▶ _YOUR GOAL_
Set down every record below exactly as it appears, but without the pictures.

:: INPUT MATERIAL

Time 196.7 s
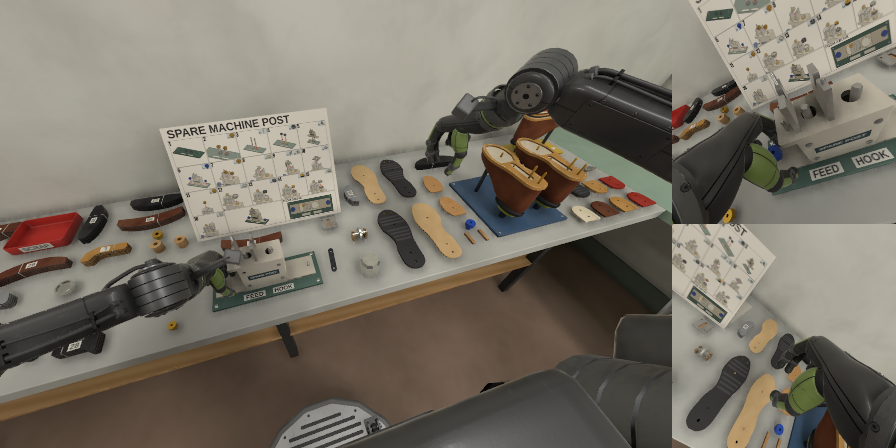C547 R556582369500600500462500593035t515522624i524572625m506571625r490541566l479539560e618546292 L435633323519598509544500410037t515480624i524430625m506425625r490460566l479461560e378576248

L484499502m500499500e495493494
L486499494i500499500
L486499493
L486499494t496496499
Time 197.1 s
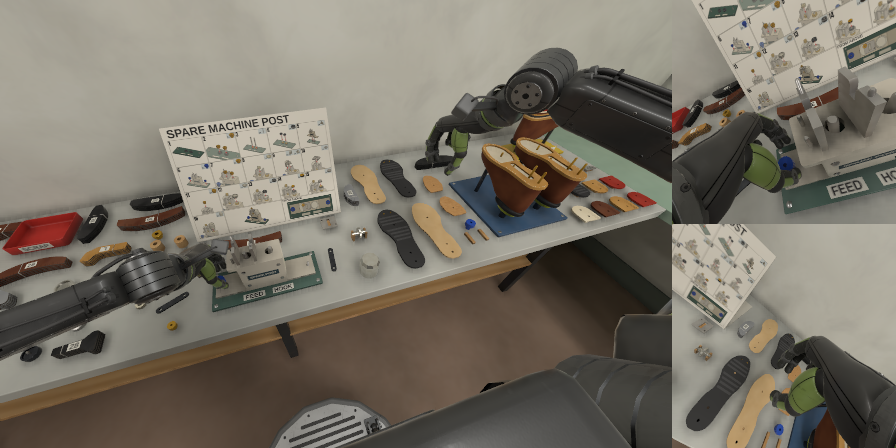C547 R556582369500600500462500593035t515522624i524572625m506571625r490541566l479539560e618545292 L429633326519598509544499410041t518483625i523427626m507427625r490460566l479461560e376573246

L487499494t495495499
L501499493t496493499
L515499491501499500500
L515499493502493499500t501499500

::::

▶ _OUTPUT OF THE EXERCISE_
Time 196.7 s
C547 R556582369500600500462500593035t515522624i524572625m506571625r490541566l479539560e618546292 L435633323519598509544500410037t515480624i524430625m506425625r490460566l479461560e378576248

L484499502m500499500e495493494
L486499494i500499500
L486499493
L486499494t496496499
Time 197.1 s
C547 R556582369500600500462500593035t515522624i524572625m506571625r490541566l479539560e618545292 L429633326519598509544499410041t518483625i523427626m507427625r490460566l479461560e376573246

L487499494t495495499
L501499493t496493499
L515499491501499500500
L515499493502493499500t501499500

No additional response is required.